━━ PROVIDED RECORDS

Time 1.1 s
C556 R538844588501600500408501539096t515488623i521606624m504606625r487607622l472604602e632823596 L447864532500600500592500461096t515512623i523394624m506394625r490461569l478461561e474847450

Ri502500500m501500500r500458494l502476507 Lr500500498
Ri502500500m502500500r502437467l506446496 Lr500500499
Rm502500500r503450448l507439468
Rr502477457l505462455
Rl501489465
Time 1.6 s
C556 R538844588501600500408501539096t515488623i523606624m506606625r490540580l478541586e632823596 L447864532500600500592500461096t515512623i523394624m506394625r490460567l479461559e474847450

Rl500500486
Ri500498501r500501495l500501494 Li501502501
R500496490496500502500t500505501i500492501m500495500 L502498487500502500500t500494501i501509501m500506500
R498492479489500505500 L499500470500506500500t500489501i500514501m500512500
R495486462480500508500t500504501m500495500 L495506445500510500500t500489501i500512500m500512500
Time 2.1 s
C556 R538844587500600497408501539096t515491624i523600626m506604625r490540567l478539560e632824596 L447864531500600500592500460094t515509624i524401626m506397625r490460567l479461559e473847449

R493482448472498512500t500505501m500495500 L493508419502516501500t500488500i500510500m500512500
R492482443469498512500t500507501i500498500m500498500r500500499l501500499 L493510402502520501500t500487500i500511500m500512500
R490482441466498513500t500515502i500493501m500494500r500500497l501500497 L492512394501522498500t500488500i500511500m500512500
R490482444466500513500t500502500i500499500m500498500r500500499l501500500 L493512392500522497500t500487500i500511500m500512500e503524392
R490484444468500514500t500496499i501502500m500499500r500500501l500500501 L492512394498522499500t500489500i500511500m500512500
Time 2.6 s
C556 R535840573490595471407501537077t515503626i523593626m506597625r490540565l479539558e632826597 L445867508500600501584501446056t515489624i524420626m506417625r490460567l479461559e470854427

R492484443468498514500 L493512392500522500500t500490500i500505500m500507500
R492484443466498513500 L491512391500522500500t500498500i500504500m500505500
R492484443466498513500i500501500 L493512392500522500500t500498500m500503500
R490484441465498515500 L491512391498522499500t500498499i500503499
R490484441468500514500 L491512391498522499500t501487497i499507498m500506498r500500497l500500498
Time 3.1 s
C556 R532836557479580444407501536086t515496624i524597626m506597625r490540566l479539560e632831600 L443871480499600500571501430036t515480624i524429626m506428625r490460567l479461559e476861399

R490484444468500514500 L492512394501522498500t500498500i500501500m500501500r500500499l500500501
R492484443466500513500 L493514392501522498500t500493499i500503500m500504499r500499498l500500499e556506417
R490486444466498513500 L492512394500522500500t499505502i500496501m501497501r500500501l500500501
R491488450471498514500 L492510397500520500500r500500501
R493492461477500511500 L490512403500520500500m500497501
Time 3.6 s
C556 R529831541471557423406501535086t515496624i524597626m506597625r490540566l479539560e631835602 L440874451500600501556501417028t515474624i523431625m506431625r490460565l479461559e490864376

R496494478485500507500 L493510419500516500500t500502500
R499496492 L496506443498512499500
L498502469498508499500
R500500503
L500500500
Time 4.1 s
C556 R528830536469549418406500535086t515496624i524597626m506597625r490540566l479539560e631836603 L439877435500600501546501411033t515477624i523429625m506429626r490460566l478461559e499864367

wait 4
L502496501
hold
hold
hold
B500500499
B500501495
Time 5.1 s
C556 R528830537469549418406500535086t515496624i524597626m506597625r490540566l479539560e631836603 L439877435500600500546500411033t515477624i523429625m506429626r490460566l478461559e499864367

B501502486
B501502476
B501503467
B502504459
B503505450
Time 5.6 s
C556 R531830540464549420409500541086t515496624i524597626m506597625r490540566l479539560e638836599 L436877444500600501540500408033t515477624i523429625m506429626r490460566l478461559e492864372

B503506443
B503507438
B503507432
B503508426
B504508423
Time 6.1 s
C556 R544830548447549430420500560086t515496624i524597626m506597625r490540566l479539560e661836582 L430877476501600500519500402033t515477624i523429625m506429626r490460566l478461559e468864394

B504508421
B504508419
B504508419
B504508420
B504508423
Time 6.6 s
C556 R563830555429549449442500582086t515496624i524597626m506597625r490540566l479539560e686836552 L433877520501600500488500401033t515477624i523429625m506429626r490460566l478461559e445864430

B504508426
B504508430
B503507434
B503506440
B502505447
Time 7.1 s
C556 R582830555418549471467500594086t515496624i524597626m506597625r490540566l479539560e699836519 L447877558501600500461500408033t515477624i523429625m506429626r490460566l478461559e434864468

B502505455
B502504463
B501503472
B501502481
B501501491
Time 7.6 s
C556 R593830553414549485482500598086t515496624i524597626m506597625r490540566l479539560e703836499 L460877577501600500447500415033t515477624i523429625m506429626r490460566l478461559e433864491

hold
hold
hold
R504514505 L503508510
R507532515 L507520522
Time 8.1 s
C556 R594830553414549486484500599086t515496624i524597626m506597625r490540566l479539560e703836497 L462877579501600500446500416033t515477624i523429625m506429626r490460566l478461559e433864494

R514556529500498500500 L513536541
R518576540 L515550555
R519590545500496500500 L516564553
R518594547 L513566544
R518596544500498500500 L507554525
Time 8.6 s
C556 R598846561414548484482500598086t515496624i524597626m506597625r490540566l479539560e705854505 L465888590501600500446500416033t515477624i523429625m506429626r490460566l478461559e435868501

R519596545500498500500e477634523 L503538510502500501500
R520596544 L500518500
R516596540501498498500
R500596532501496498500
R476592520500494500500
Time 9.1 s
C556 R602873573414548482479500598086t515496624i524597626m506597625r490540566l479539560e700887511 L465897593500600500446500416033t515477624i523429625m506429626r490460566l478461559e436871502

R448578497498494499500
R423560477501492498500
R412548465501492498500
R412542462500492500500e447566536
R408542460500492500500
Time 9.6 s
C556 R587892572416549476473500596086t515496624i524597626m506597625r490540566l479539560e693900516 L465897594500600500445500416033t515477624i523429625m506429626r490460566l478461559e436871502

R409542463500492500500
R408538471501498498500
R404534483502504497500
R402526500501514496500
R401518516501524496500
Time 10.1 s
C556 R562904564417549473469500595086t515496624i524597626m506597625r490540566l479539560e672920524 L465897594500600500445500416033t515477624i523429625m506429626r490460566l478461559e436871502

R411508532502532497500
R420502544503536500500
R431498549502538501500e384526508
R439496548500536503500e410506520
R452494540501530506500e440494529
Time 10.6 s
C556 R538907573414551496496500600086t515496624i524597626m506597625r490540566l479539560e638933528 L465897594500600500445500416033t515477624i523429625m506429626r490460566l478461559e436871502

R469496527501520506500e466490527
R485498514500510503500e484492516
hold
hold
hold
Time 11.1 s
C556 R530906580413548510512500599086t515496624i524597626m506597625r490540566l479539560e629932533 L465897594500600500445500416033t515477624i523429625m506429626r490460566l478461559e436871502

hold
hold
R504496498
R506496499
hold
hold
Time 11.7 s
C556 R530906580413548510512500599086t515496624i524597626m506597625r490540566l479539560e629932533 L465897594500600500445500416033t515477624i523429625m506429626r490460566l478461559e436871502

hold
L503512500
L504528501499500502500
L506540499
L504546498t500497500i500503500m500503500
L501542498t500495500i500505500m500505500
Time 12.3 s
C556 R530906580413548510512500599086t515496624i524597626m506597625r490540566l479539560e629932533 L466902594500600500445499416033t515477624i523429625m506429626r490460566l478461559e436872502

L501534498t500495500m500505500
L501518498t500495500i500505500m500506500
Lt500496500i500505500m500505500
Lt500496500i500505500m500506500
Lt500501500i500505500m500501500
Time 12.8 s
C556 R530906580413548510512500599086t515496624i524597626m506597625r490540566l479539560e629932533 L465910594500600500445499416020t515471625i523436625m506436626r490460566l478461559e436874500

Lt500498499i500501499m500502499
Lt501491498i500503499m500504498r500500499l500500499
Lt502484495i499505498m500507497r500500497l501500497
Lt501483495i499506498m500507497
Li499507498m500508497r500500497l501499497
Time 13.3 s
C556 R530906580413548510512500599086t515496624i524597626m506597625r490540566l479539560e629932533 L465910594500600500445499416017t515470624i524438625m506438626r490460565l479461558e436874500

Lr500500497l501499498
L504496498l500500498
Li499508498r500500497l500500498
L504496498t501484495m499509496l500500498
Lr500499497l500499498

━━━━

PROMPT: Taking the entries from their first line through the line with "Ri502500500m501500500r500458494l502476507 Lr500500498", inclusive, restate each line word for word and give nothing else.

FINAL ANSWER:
Time 1.1 s
C556 R538844588501600500408501539096t515488623i521606624m504606625r487607622l472604602e632823596 L447864532500600500592500461096t515512623i523394624m506394625r490461569l478461561e474847450

Ri502500500m501500500r500458494l502476507 Lr500500498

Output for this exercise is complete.